4 Preliminary results

In order to build the capacity of the modelling framework, the human behaviour and biophysical model input were developed and tested separately. The goal was to test and demonstrate the methods presented in this paper. They were then implemented into the umi model for step-by-step preliminary test runs.

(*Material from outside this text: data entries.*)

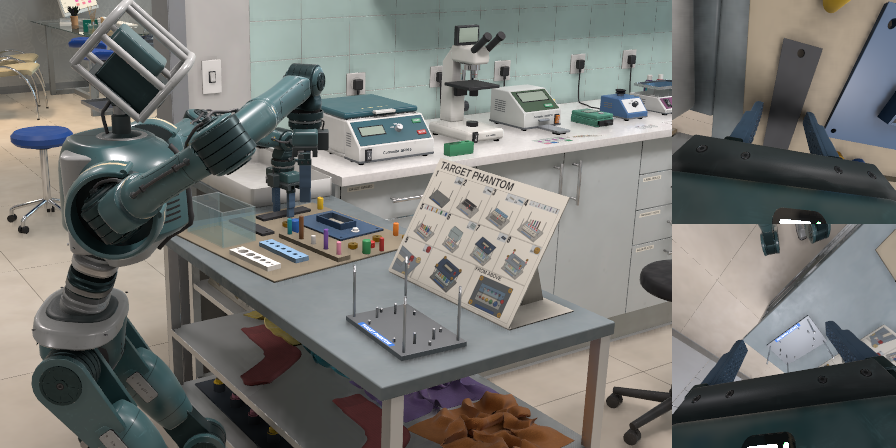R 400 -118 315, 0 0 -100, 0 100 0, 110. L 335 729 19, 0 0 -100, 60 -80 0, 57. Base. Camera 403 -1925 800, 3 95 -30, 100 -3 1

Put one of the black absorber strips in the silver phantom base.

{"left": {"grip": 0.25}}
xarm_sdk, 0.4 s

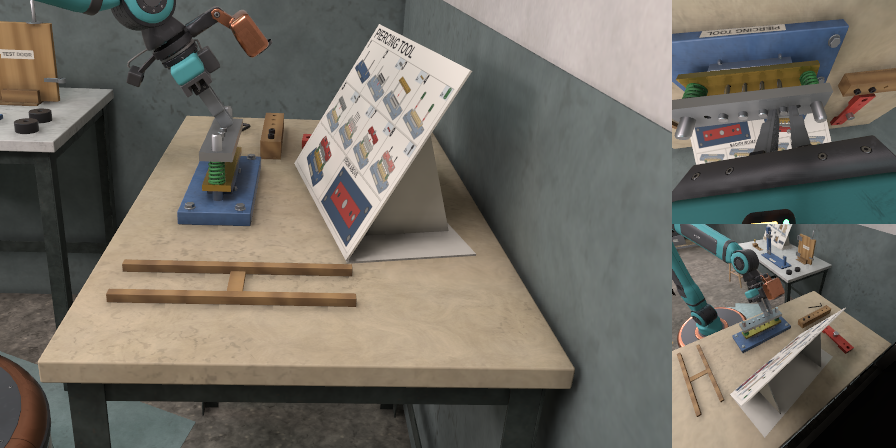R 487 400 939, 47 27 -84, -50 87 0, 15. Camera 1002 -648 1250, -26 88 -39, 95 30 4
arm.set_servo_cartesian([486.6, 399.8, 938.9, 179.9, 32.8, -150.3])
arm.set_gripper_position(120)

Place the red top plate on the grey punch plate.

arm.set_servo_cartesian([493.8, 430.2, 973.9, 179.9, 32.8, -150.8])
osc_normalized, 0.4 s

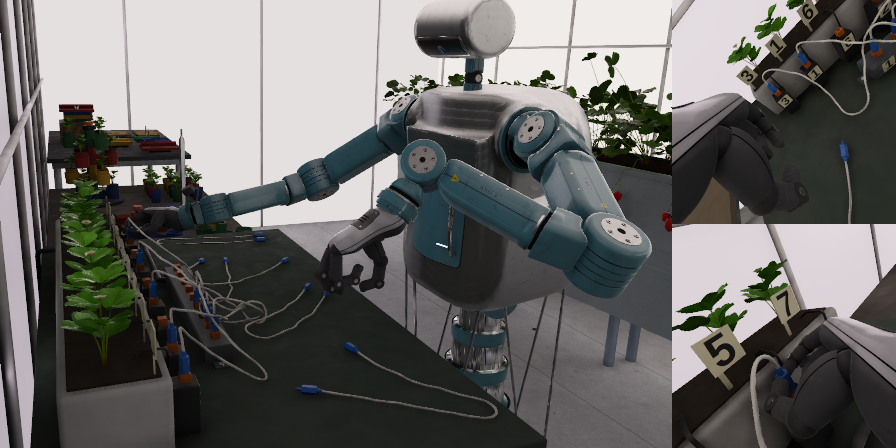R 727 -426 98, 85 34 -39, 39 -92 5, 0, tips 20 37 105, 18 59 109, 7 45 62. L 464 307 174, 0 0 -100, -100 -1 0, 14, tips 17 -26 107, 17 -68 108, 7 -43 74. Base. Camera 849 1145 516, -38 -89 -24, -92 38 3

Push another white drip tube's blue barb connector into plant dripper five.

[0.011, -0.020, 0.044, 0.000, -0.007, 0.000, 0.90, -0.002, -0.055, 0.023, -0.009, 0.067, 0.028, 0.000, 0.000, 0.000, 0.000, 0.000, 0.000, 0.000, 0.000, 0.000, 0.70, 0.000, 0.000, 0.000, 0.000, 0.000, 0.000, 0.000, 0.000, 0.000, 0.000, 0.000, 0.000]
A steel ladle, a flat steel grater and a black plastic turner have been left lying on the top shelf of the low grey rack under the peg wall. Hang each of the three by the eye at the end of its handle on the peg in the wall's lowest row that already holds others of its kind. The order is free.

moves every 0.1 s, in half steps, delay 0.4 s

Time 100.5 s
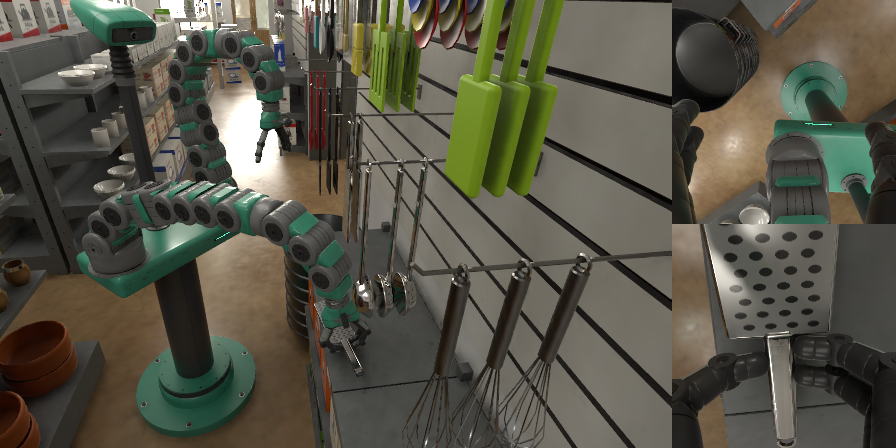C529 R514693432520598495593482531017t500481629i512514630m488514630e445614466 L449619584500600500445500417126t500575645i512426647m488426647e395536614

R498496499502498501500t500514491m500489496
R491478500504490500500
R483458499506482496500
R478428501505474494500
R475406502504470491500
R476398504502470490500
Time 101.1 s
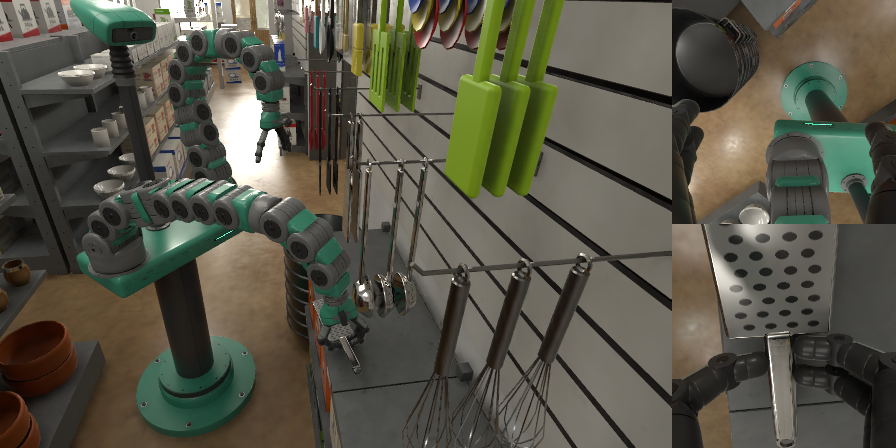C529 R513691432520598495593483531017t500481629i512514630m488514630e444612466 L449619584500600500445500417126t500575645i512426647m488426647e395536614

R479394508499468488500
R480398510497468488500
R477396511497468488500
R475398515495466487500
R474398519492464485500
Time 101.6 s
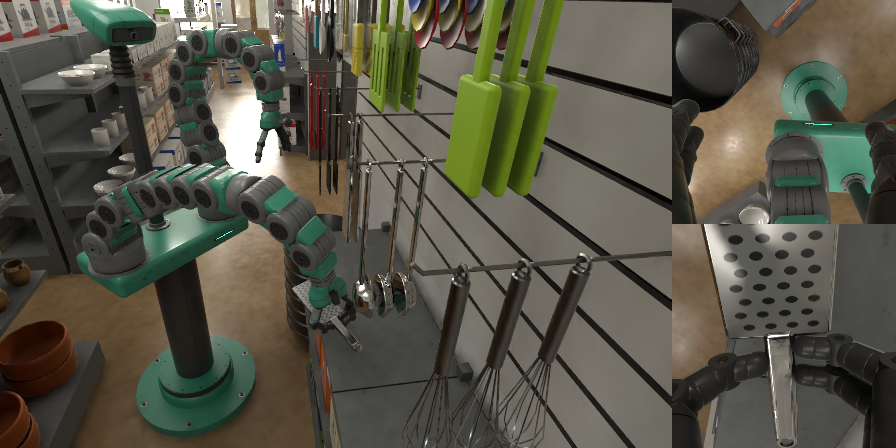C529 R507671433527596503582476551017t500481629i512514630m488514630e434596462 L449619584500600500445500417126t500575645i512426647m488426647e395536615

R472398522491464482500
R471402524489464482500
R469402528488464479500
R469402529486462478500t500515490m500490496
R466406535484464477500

4.1 Human behaviour results

4.1.1 Streamlined survey results

The streamlined survey generated 64 responses. Respondents included those in households with higher occupancy (mean occupancy = 4.7, and 69% with at least four-person households, 33% with at least six-person households), more respondents who lived in homes other than single-family houses (30%), such as apartments or half-way homes. These responses indicate higher occupant density in the study neighbourhoods compared with aggregated occupant behaviour models used in ASHRAE Standard 90.1 (ASHRAE 1989). While these surveys were not representative, higher occupancy rates should be considered. This survey also revealed the social relationships important to these residents. When asked about their most trusted sources of information, respondents indicated they would ask experts on energy and home improvement for advice on lowering their energy bills (55%), family members (55%) or friends (32%). Respondents indicated preferences for talking with family and friends than consulting neighbours (26%) or neighbourhood leaders (21%). These results suggest the usefulness of working through trusted experts along with family and social event venues, as well as the importance of working to connect neighbours to strengthen social capital. Although the streamlined survey provided useful information, generalisation of the results is limited because participants in community events were self-selected—and usually residents with children. In addition, data were less robust because the survey was significantly shorter than the mail return survey.

4.1.2 Mail-return survey

The response rate for the mail-return survey was 10.3% (86/838 eligible responses). Respondents were typically older (75% were more than 41 years old), owned their homes (84%) and were English speaking (90%). Additionally, 35% of the respondents were over 60 years old, which is the age group most vulnerable to HSIs. Answers to questions about mean daytime presence rate (MDPR) and mean night-time presence rate (MNPR), number of people in the household, and how many/which electrical appliances household residents typically used were included in the development of occupancy schedules (Table 5). Refined schedules were made by combining three weekday and three weekend schedules into four different week schedules, which were then compared with conventional ASHRAE 90.1 schedules for residential buildings (Figure 6).

Table 5

Defined occupancy schedules and their characteristics.

Week Composition

Weekday Weekend

ID MDPR (%) MNPR (%) ID MDPR (%) MNPR (%)

W-1 a 45% 50% a 65% 70%
W-2 b 45% 75% a 65% 70%
W-3 c 85% 95% b 65% 90%
W-4 c 85% 95% c 85% 90%

Notes: Each day schedule represents one of the group clusters from the neighborhood mail survey responses.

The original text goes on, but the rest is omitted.